Making climate disruption investable
By Elisabeth Steyn, founder of Tema AI
The weather has historically been overlooked as a systematic risk factor in global markets, yet it is one of the most fundamental forces shaping commodity supply, agricultural yields, energy production, and economic growth. As a constant, it has been easy to overlook. But constancy is no longer guaranteed.
We developed a model for translating global weather volatility into actionable financial signals. Investors use our foundational dataset to understand how climate patterns – both longer-term events (precipitation, temperature, atmospheric pressure) and short-term disruptions (droughts, floods, fires) – impact production risk across key commodities, from grains to energy inputs.
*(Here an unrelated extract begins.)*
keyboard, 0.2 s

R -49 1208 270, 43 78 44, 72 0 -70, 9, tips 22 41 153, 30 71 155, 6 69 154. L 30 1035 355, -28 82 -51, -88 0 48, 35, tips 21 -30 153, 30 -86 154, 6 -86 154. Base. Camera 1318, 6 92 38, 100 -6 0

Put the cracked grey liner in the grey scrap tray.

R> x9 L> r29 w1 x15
The predictive value of this type of data goes beyond short-term price movements. Understanding the economic impact of extreme weather is key to anticipating macro conditions and outcomes. It is an increasingly material driver of disruptions that reverberate through supply chains and economies, ultimately shaping GDP and inflation. In a recent report, for instance, the European Central Bank warned that over 90% of weather-related financial risk could reach the European economy through its global value chain exposure – relative to direct physical hazards.
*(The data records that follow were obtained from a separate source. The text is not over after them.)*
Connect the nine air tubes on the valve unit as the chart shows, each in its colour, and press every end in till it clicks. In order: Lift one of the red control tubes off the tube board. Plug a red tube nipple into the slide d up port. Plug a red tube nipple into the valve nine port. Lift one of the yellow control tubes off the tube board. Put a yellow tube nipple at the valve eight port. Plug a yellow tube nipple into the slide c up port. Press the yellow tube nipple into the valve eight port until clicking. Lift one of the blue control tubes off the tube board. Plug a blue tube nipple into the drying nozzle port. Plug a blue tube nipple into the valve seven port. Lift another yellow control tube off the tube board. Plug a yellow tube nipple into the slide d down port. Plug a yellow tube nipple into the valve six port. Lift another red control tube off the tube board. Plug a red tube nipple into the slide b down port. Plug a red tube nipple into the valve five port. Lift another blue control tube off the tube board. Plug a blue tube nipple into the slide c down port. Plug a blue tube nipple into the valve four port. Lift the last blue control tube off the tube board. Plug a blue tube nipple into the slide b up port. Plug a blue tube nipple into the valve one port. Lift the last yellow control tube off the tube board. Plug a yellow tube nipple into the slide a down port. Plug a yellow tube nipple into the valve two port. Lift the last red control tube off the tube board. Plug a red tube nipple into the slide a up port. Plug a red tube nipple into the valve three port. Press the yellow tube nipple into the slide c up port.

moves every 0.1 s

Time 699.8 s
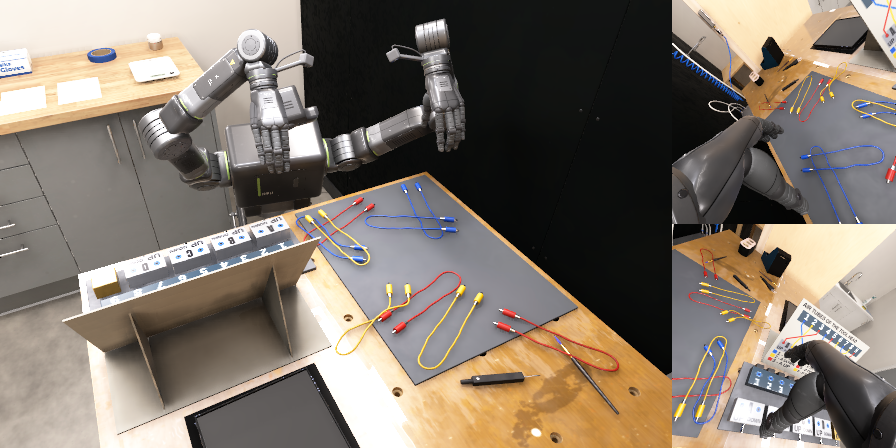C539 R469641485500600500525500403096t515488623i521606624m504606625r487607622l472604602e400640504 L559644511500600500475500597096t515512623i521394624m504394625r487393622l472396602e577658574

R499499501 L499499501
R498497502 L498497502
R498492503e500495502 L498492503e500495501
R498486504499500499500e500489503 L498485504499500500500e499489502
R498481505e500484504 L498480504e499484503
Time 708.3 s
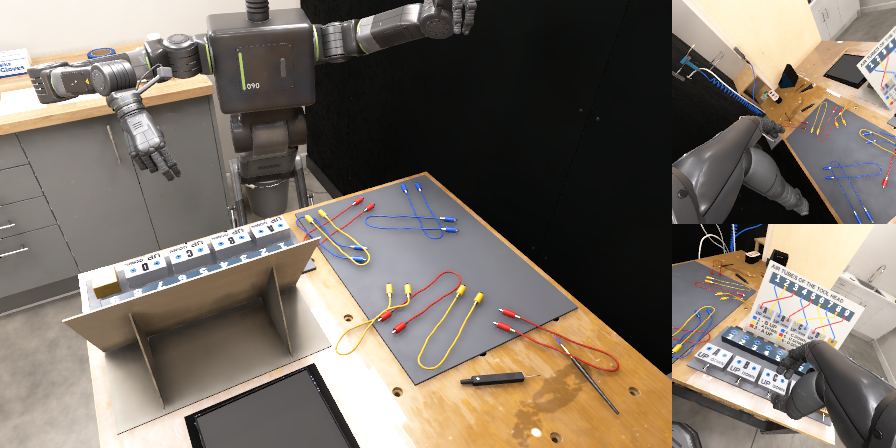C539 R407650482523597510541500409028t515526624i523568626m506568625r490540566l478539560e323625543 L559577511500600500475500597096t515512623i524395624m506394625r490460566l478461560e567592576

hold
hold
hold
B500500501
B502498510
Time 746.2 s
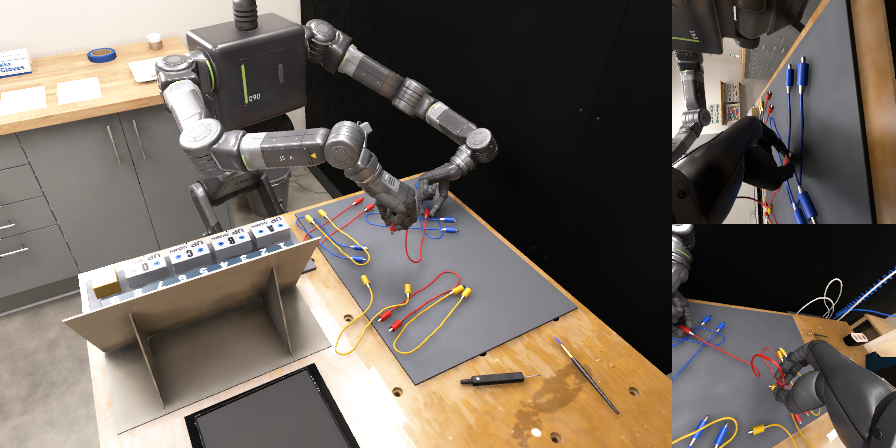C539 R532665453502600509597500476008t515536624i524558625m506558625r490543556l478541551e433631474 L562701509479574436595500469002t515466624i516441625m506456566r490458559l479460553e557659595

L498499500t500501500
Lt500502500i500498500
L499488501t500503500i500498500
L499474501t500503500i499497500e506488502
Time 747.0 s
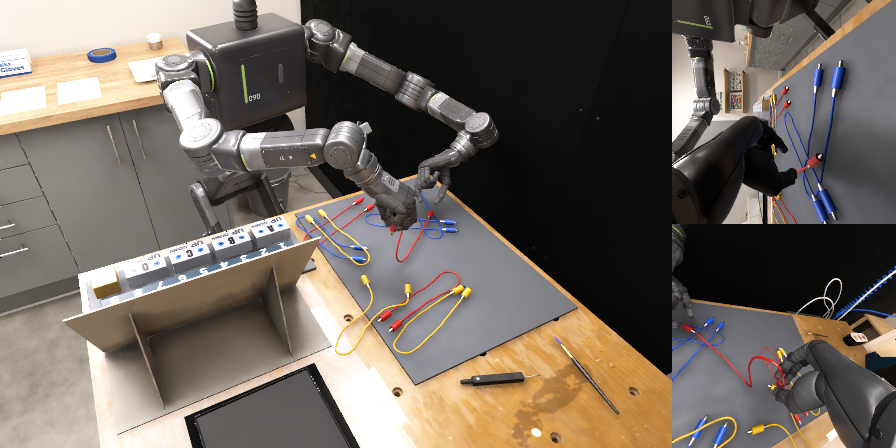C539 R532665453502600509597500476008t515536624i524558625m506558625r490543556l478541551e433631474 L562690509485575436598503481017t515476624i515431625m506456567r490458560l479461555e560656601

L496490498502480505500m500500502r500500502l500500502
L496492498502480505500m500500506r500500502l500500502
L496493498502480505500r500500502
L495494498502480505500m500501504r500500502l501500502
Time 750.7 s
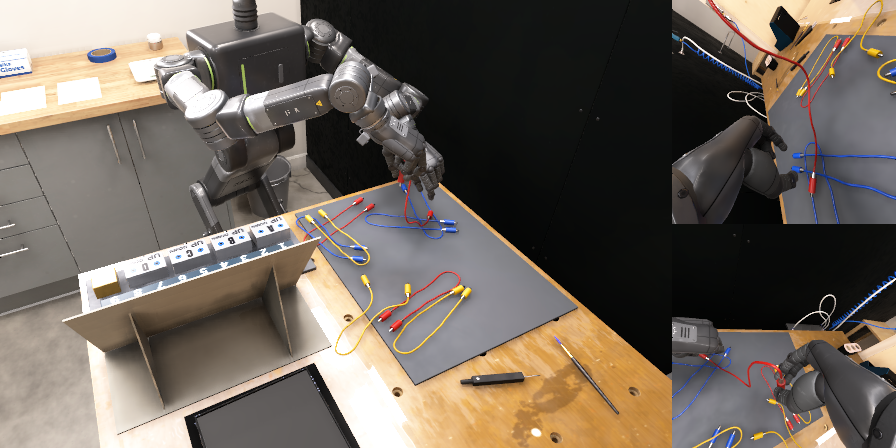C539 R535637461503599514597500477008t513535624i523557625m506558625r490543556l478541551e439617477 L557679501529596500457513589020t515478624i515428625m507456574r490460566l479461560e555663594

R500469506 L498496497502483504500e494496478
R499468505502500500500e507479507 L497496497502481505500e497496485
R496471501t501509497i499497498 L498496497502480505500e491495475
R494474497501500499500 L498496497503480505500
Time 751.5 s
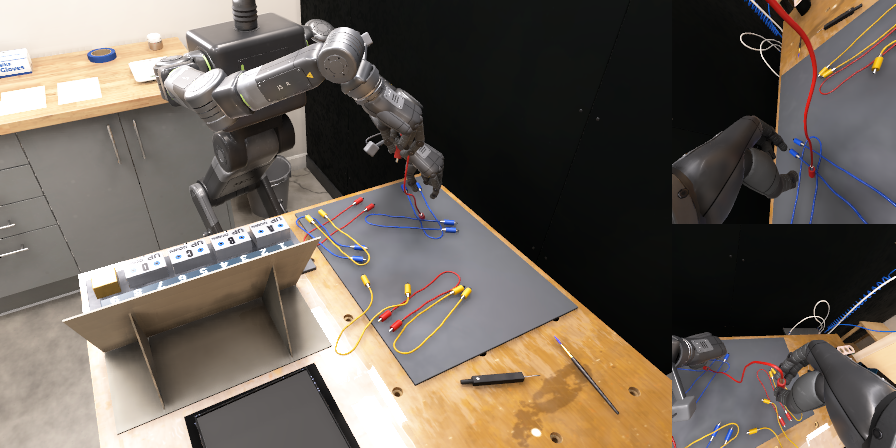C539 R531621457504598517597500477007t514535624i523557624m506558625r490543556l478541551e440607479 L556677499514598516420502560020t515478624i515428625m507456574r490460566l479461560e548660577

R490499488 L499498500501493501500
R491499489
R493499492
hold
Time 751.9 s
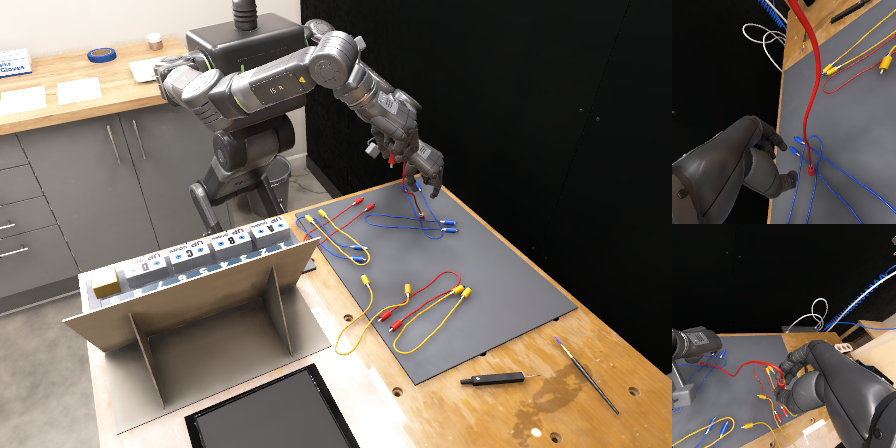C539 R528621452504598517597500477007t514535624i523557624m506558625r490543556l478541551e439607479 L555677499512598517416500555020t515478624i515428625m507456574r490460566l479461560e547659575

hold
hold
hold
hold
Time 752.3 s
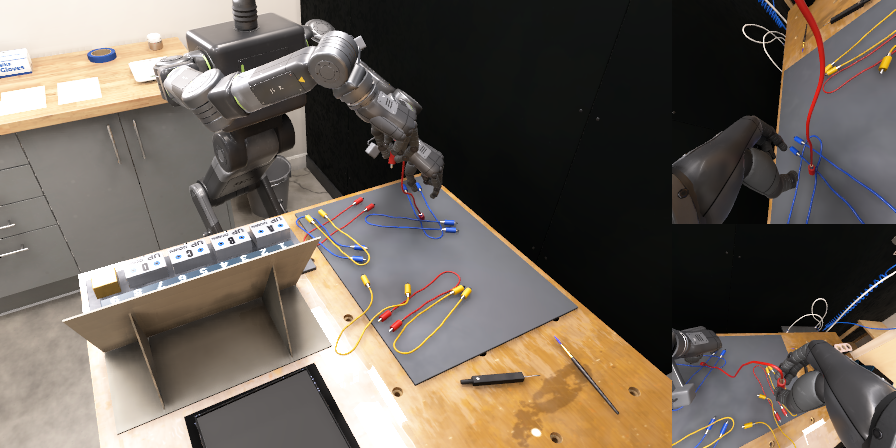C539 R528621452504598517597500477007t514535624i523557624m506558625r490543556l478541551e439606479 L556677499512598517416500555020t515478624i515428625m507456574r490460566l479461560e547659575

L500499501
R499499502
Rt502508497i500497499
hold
Those indirect transmission channels are typically underrepresented in traditional market and climate risk data alike. By mapping weather to real-world outcomes, investors can not only mitigate risk but also identify and capitalise on new sources of alpha in – and build trading strategies for – an increasingly volatile world.
Actively following the herd
George Cotton, commodities portfolio manager at J. Safra Sarasin
Commodity futures markets offer interesting and unique return opportunities which can be better exploited once structural and seasonal dynamics, which impact the demand for long or short hedging by commercial players, are well understood. One interesting example is in the livestock futures markets, which have grown in prominence and liquidity within the US over the past half-century.
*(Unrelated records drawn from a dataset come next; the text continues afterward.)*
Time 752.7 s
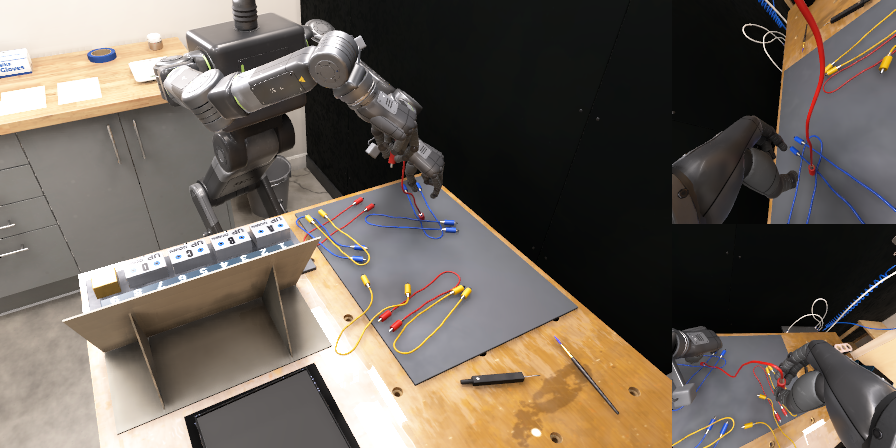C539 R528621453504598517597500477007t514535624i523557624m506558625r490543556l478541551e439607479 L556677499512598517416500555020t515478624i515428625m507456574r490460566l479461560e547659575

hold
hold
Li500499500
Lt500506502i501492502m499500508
Cattle ranching is a highly risky and capital-intensive operation, ranchers need access to financing to buy land, young calves, feed, water, veterinary services and to pay wages. Once livestock are grown and ready to be taken to market, ranchers do not have the option of waiting if prices at auction are not attractive, because livestock are very expensive to transport or store. For these reasons, ranchers are compelled to lock in prices ahead of time by shorting longer-dated futures. However, on the other side, restaurants and food processors typically do not buy meat using long-term contracts, which creates a gap in the demand and supply for hedges – which investors can take advantage of.
Alongside this, there are also unique seasonal dynamics that inject additional uncertainty into cattle markets during certain parts of the year. Demand for beef typically peaks during the summer months, while cattle supply becomes more uncertain due to the higher risk of drought, overgrazed pastures, and heat exhaustion amongst herds. These factors come together to make an already volatile market even more tricky for ranchers during the summer months.
As a result, there is an even greater concentration of hedging activity in contracts maturing during the summer months. Investors can absorb these risk exposures with little to no correlation to other traditional asset classes and access alternative return streams, provided the fundamentals are well understood.